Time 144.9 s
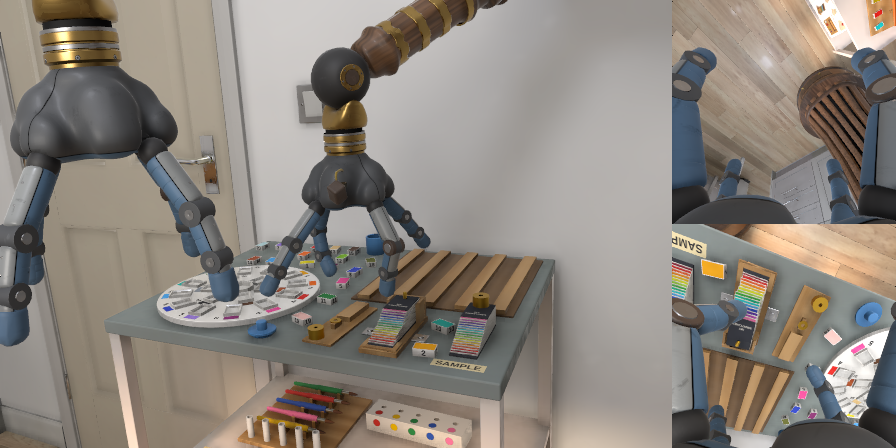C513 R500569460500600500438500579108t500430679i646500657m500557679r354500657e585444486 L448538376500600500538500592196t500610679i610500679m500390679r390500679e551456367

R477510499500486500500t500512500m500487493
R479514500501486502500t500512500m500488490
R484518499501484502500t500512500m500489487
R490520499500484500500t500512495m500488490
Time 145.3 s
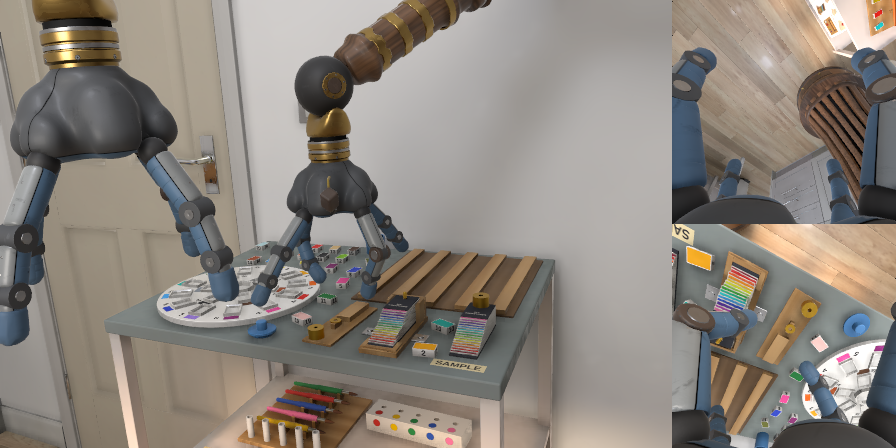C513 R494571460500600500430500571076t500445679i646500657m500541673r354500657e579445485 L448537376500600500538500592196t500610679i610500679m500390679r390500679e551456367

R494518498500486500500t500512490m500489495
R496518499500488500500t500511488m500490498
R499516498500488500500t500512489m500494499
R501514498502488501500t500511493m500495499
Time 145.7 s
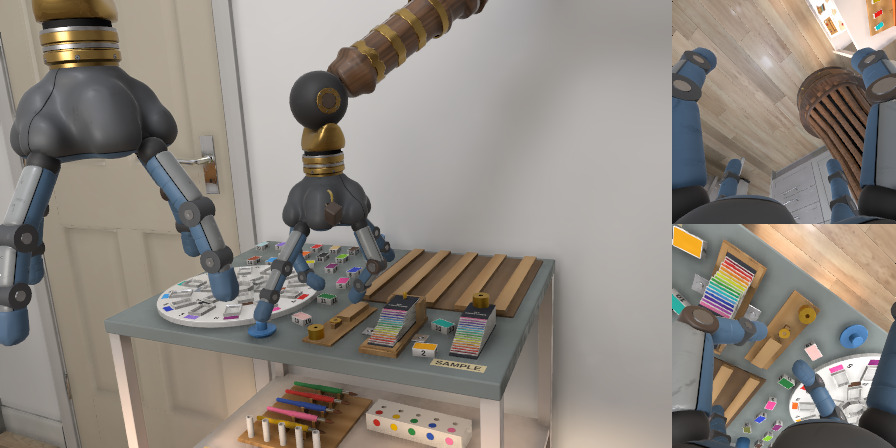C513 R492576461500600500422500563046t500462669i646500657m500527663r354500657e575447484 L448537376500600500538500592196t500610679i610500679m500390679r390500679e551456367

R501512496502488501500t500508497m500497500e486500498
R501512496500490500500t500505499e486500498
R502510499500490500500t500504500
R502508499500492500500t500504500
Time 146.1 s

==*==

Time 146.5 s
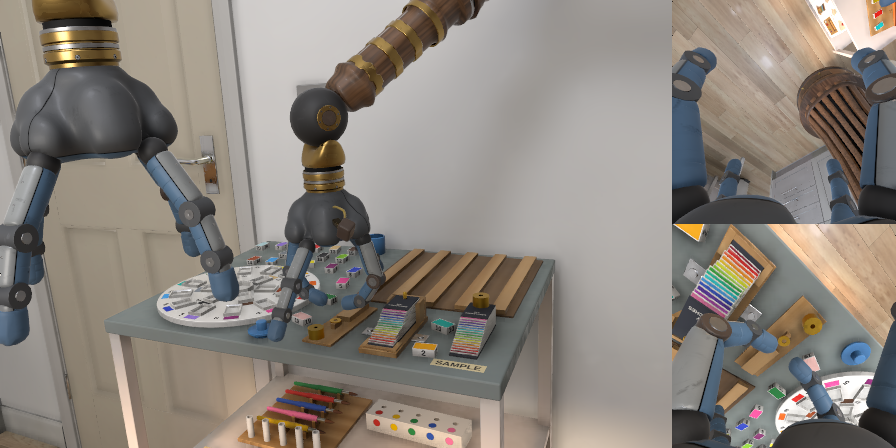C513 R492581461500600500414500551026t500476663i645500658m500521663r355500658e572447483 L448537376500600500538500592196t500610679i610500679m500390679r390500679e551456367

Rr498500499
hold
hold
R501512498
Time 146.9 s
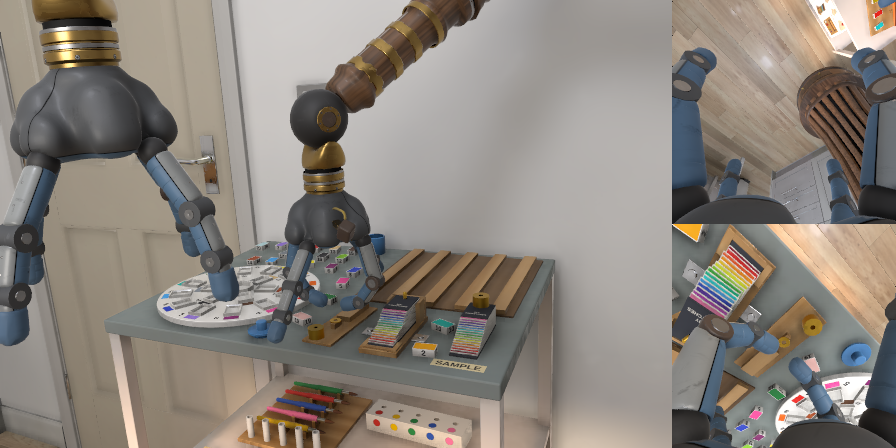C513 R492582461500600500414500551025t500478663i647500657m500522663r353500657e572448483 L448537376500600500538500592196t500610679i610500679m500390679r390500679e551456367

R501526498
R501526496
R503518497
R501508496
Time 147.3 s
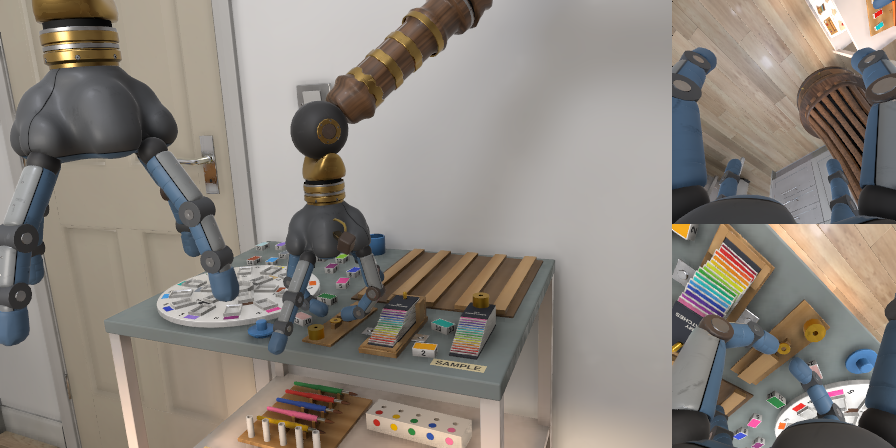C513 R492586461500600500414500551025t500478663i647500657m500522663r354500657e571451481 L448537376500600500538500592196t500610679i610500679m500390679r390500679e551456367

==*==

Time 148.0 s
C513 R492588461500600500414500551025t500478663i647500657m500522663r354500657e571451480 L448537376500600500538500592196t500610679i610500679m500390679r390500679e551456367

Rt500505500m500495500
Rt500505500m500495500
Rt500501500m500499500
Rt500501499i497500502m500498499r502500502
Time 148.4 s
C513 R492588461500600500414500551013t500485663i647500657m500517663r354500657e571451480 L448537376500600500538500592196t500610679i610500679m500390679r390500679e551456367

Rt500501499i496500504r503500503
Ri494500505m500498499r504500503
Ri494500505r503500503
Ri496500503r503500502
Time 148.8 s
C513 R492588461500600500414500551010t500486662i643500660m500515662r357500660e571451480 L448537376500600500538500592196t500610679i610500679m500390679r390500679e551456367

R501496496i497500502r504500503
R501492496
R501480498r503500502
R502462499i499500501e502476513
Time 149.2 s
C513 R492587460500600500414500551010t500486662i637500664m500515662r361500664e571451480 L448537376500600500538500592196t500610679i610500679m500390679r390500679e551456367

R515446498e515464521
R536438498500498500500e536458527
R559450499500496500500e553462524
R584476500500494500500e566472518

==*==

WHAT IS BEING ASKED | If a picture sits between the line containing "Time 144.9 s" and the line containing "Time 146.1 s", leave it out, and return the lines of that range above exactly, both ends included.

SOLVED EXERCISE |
Time 144.9 s
C513 R500569460500600500438500579108t500430679i646500657m500557679r354500657e585444486 L448538376500600500538500592196t500610679i610500679m500390679r390500679e551456367

R477510499500486500500t500512500m500487493
R479514500501486502500t500512500m500488490
R484518499501484502500t500512500m500489487
R490520499500484500500t500512495m500488490
Time 145.3 s
C513 R494571460500600500430500571076t500445679i646500657m500541673r354500657e579445485 L448537376500600500538500592196t500610679i610500679m500390679r390500679e551456367

R494518498500486500500t500512490m500489495
R496518499500488500500t500511488m500490498
R499516498500488500500t500512489m500494499
R501514498502488501500t500511493m500495499
Time 145.7 s
C513 R492576461500600500422500563046t500462669i646500657m500527663r354500657e575447484 L448537376500600500538500592196t500610679i610500679m500390679r390500679e551456367

R501512496502488501500t500508497m500497500e486500498
R501512496500490500500t500505499e486500498
R502510499500490500500t500504500
R502508499500492500500t500504500
Time 146.1 s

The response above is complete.